Part of feeling like shit is sensory and social overload. Your phone is pinging, your inbox is full, you have twelve tabs open, and someone needs something from you. If you can, give yourself 30 minutes of reduced input. Put your phone on silent or in another room. Close the laptop. Sit somewhere quiet, or put on headphones with something neutral (ambient music, rain sounds, nothing at all).

This isn’t about “self-care” in the candle-and-bath sense. It’s about giving your nervous system a break from constant stimulation so it can regulate. Chronic stress floods your bloodstream with inflammatory proteins called cytokines, which directly affect your brain’s ability to manage mood and energy. Inflammation linked to ongoing stress is associated with profound fatigue, sleep disturbances, and difficulty feeling pleasure or motivation. You can’t fix chronic stress in an afternoon, but you can stop adding to the pile for a short window and let your system settle.

Do One Small Thing You’ve Been Avoiding

A surprising amount of feeling terrible comes from the weight of undone tasks. Not necessarily big ones. It might be an unanswered text, a pile of dishes, an appointment you need to schedule, a bill you haven’t opened. These things sit in the background of your mind and drain energy through low-grade dread.

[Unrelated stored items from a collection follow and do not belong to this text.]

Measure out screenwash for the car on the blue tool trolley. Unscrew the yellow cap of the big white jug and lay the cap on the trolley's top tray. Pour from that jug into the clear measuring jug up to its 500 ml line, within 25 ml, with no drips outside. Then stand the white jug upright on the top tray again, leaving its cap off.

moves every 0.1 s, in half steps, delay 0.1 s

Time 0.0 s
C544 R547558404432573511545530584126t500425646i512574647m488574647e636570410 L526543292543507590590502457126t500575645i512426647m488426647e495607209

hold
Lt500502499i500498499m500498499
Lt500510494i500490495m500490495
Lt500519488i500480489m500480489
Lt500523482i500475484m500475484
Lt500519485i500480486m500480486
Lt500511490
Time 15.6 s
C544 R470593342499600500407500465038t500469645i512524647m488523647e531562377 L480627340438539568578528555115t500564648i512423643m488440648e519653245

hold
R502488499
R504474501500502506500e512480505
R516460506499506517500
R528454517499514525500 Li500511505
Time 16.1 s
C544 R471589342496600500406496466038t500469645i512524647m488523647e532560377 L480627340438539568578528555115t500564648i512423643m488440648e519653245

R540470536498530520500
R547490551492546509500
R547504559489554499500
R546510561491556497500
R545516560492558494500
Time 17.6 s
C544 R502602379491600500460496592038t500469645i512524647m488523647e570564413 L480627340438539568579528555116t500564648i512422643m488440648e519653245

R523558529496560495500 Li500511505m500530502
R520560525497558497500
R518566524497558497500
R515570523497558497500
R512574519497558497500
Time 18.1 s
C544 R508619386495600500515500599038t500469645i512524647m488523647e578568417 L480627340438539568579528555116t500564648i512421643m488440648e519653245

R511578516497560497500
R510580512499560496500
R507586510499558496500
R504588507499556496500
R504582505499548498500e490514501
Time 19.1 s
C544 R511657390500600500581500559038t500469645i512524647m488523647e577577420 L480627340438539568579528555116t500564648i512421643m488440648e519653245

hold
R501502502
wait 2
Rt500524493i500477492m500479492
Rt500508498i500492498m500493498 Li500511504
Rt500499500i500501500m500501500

Pick the smallest, easiest one and do it. Not the hardest thing on your list. The one you can finish in under five minutes. Completing even one nagging task creates a sense of forward motion that’s disproportionately powerful when you’re feeling stuck. It breaks the “I can’t do anything” narrative your brain has been building and gives you a tiny foothold of competence. From there, you might do one more thing, or you might not. Either way, you’ve shifted the momentum slightly.

Talk to Someone, or Write It Down

If there’s a specific emotional weight behind how you feel, getting it out of your head helps. Call or text a friend. Not to ask for advice, just to say “I’m having a rough day.” Most people respond well to that kind of honesty, and the act of externalizing what you’re feeling reduces its intensity. If talking to someone isn’t appealing right now, write it down. Open a notes app and dump everything you’re thinking and feeling in a messy, unfiltered stream. You’re not writing for anyone. You’re offloading.

The goal isn’t to solve the problem in this moment. It’s to stop carrying it entirely inside your own head, where it loops and amplifies.

When “Feeling Like Shit” Doesn’t Lift

Everyone has bad days, and the strategies above are designed for those. But if you’ve been feeling this way most of the day, nearly every day, for two weeks or longer, that’s a different situation. Clinical depression is diagnosed when someone experiences persistent low mood or a loss of interest in things they used to enjoy, plus at least four additional symptoms: changes in appetite or weight, sleeping too much or too little, physical restlessness or sluggishness, constant fatigue, feelings of worthlessness or guilt, difficulty concentrating, or thoughts of death or suicide. The two-week threshold is the key marker.

Nutritional deficiencies can also mimic or worsen persistent low mood. Vitamin B12 deficiency, which is common in vegetarians, vegans, older adults, and people on certain medications, causes fatigue, irritability, mood changes, and cognitive decline. A simple blood test can check your levels. Low iron, vitamin D, and magnesium are other frequent contributors to feeling chronically run down.

If the bad feeling is temporary and situational, trust that it will pass, and use the tools above to help it pass faster. If it’s been weeks and nothing is shifting, something treatable may be driving it, and it’s worth finding out what.